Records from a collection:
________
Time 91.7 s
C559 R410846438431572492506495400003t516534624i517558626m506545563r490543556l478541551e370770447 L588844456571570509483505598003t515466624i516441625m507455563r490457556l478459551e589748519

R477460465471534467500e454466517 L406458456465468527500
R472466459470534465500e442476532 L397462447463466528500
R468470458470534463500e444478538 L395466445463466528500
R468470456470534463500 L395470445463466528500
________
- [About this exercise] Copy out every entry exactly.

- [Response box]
Time 91.7 s
C559 R410846438431572492506495400003t516534624i517558626m506545563r490543556l478541551e370770447 L588844456571570509483505598003t515466624i516441625m507455563r490457556l478459551e589748519

R477460465471534467500e454466517 L406458456465468527500
R472466459470534465500e442476532 L397462447463466528500
R468470458470534463500e444478538 L395466445463466528500
R468470456470534463500 L395470445463466528500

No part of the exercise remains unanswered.